Tuesday, August 7, 2012

MVCC theory

Posted on 9:20 AM by Unknown

If you're one of those people who is fascinated by the internals of concurrency control algorithms, here's some fun new references that you might enjoy.

  • I recently came across a great new paper from a team lead by Per-Ake Larson of Microsoft: High-Performance Concurrency Control Mechanisms for Main-Memory Databases

    These guys are really pushing the edge, trying for both the highest-concurrency AND the highest raw performance, because they're looking at fully memory-resident databases. The paper is quite clear and easy to read, and I really enjoyed the way that they dug into some of the intricacies and edge cases. Plus, it has a great set of references to chase.

    Decades of research has shown that multiversion concurrency control (MVCC) methods are more robust and perform well for a broad range of workloads. This led us to investigate how to construct MVCC mechanisms optimized for main memory settings. We designed two MVCC mechanisms: the first is optimistic and relies on validation, while the second one is pessimistic and relies on locking. The two schemes are mutually compatible in the sense that optimistic and pessimistic transactions can be mixed and access the same database concurrently.
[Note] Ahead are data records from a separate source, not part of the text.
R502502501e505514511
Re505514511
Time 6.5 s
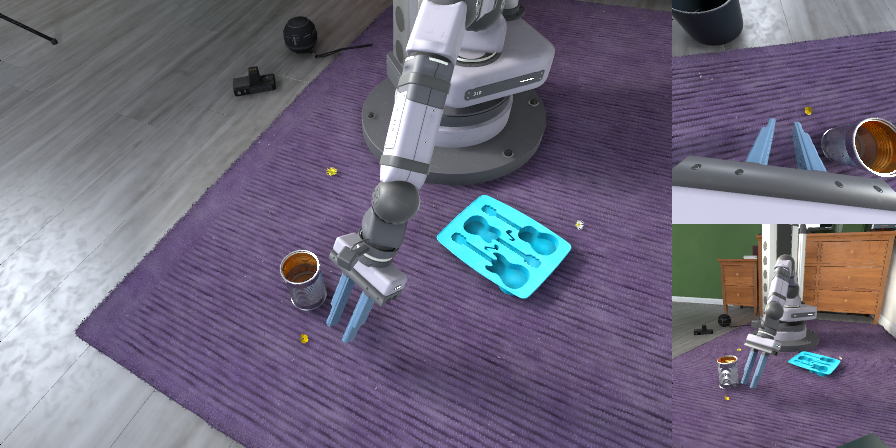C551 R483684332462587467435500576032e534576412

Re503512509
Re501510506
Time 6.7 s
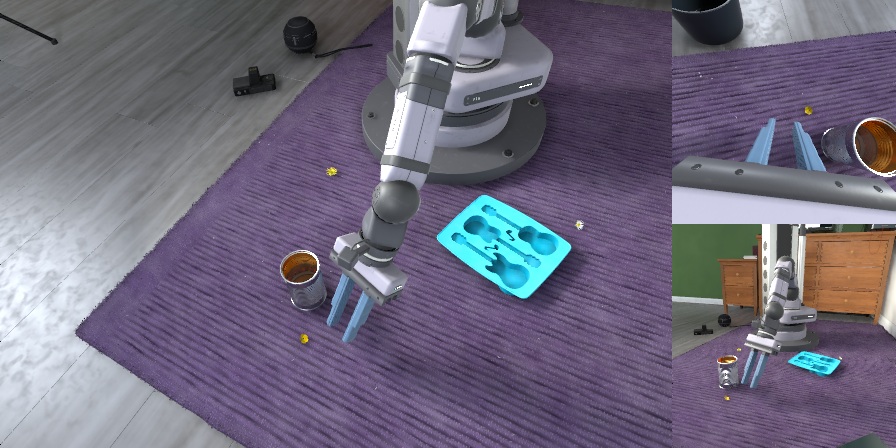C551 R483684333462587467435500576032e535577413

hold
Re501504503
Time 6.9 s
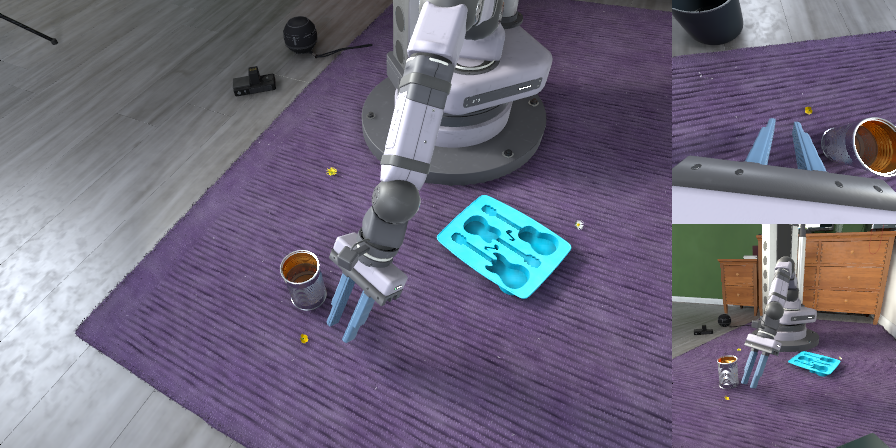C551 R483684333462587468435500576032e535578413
We systematically explored and evaluated these methods, providing an extensive experimental evaluation of the pros and cons of each approach.
  • Following some of the references from the above paper, I came across an older paper by Alexander Thomasian; it came out about a decade ago, but it was new to me: Concurrency Control: Methods, Performance, and Analysis.. The paper is behind the ACM paywall, but you might be able to find it online elsewhere.

    This paper spends a lot of time trying to derive analytical formulae for evaluating the performance impacts of concurrency control, which I think is rather a waste of time, in general, since the assumptions turn out to be rather ridiculous. I also hate the way the paper uses its own jargon, like saying "txn" instead of "transaction".

    But there are some nice sections, for example Section 2.6 which surveys a collection of "Methods to Improve Locking Performance".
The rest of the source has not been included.